文羽慢慢吞吞地升起行李箱的拉杆。要离开李渊和,就像参加公司组织的出差培训一样。她倒不在意危险,只是花狸子安排的工作最为无聊,还有些丢脸。她花了好几天集训发牌以及荷官需要做的一切事务,小命都折腾没了半条。要不是李总在人手里捏着,她宁愿去死都不想被花狸子使唤。
抵触倦怠的情绪被一旁李渊和轻快的声音盖了过去:“那么,一路顺风。”
“大可不必这么事不关己。”花狸子冷下了脸。她私底下问过李渊和要不要一起去会会柳敬,毕竟史长生想杀的人是她,把被囚当作借口高高挂起一切,属实有点不负责任了。
“你还想要我做些什么?”李渊和耸了耸肩,“闷声不响地拐走我两个秘书,还问我借了这么多钱——我可是半分利息都没要到。”
花狸子侧身让路,文羽蔫蔫巴巴地拽着旅行箱走了出去。门外黑狗伸手接过箱子,让着文羽先去地下车库等着。
黑狗平时比花狸子绅士太多,文羽竟然一瞬间有些感动。
花狸子没理会李渊和的阴阳怪气,稍稍致意,也转身要走,却被李渊和一把拽住。
“怎么了?”花狸子难得平静,没有露出一丝不耐烦,“还是说李总回心转意,想去凑个热闹?”
“有什么好玩的?”
“李总要是亲自下海,我就把切斯维尔白色沙滩整个包下来,带大家去团建两天。”
“少说闲话,你把幻界卖了,说不定还真能包得下来。”李渊和盈盈一笑,拉着花狸子往里走,“我倒是觉得你也该消停消停。我的打手还真不如你们靠谱。来幻界入职行动队,保证不亏待你们。”
“李总打什么算盘,就想着收编?”
“呵呵,接单虽然是一本万利的生意,哪能比得上我这里稳定。”李渊和道,“虽然我们碰不得那些人,但那些人……在我死之前,也不见得就敢碰幻界。”
……
“你我生来不是池中之物。遇我之前,李总可是不惜代价想和她鱼死网破的。”花狸子沉默半晌,“后患该绝,把他们都杀了,再帮李总守这方江山不迟。”
“哪里就杀得完了?”李渊和不置可否地挑了挑眉,“不要杀心那么重嘛,孩子。你就算干掉了史长生,总有兔死狐悲的喜欢来找麻烦。木已成舟,大局既定,回天乏术。我们注定挑不动这根梁子,就算是我,也自身难保。”

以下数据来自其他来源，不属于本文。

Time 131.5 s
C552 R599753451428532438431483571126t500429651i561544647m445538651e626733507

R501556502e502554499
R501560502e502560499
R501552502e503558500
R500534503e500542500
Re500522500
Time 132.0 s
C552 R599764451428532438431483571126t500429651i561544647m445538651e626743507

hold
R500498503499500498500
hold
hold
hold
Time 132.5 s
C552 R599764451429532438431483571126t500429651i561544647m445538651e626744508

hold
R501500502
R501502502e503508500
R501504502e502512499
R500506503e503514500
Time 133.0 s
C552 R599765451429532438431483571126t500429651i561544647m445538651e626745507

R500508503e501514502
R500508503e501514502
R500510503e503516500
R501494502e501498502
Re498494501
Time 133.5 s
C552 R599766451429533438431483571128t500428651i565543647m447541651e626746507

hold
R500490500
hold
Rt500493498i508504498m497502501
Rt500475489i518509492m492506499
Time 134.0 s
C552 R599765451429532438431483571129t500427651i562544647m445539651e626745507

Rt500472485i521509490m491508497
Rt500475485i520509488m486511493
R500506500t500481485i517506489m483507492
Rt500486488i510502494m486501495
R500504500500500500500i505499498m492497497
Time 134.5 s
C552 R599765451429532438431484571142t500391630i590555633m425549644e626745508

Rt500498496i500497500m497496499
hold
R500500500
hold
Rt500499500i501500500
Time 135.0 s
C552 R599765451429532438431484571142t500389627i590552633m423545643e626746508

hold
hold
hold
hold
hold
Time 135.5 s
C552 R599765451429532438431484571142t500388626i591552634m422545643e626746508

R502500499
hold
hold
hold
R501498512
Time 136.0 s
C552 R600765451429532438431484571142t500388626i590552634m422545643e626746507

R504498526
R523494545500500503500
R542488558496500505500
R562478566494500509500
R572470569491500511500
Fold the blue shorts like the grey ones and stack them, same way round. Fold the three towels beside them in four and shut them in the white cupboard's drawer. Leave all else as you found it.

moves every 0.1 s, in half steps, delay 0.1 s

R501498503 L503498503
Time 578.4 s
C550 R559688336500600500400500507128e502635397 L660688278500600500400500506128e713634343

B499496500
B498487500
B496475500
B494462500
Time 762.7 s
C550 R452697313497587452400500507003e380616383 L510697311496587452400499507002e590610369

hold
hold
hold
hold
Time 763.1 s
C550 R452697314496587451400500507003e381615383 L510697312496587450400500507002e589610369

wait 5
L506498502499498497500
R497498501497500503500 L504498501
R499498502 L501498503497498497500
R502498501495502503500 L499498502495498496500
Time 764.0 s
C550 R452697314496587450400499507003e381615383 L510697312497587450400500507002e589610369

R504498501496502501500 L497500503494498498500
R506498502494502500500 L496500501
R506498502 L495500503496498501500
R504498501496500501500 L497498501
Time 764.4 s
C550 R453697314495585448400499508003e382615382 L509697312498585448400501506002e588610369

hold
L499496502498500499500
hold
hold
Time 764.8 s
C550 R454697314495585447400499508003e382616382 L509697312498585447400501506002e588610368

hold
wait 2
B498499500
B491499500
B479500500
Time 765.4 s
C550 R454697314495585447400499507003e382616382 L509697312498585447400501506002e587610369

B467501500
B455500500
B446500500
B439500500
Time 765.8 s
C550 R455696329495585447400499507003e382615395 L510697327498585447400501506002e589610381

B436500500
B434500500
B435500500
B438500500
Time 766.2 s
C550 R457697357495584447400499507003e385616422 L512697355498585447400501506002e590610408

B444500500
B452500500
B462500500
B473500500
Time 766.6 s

“李总,你是惦记着当时出手管了这事,惹了一身腥。”花狸子微微一笑,把手腕从李渊和手中抽出来,“怎么,后悔动了恻隐之心,救出我们这些人?”
“我从来没后悔过。你也别把我想得太高尚,花狸子。”李渊和的眼色冷了下去,“有人不守规矩,动了蛋糕,我只是帮忙教训一下罢了。”
“你无所不能。”花狸子顺手撩开李渊和脸颊上的一缕发丝,别到耳后。清澈的薄荷香幽雅怡人,刺激着身体,分泌更多多巴胺。一瞬间心中忘乎所以得浮躁,迂回谨慎都成了盲目的志在必得。
“我什么都做不到。”
我什么都做不到。李渊和的神情不再戏谑。花狸子有一瞬间能够理解她的那种力不从心,这样的同理心却转瞬即逝。
“我们从不曾希冀被一个高尚的人拯救。”花狸子的回答很简单,目光从李渊和冰凉的指尖向上,直到对上她的双眸,“你自嘲为神明。对于你来说,那些渺小、脆弱、没有智性的虫豸只需要你的一念之差。”
“我是个自负的人。”李渊和声音很轻,睫毛闪烁一下,似是忏悔,还带着倔强。
“恰恰是我所能忍受的缺点。”
花狸子在靠近,渐渐感受到彼此的气息,安静,炽热,耳鬓厮磨。忘记上一次背着人接吻是在什么时候,既不是初恋的怦然心动,也不像约定俗成的繁琐仪式。
一方远游,似乎理应吻别。
舌尖濡湿李渊和新涂的唇膏,花狸子感觉自己的腰被一双手温柔地搂住。舌尖相抵,暗香弥漫,感受彼此脸颊的温度,欲罢不能。
“我和令楚星都不在。请不要在背后捅我一刀。我什么防备都没做。”
“大可放心,按时回来。”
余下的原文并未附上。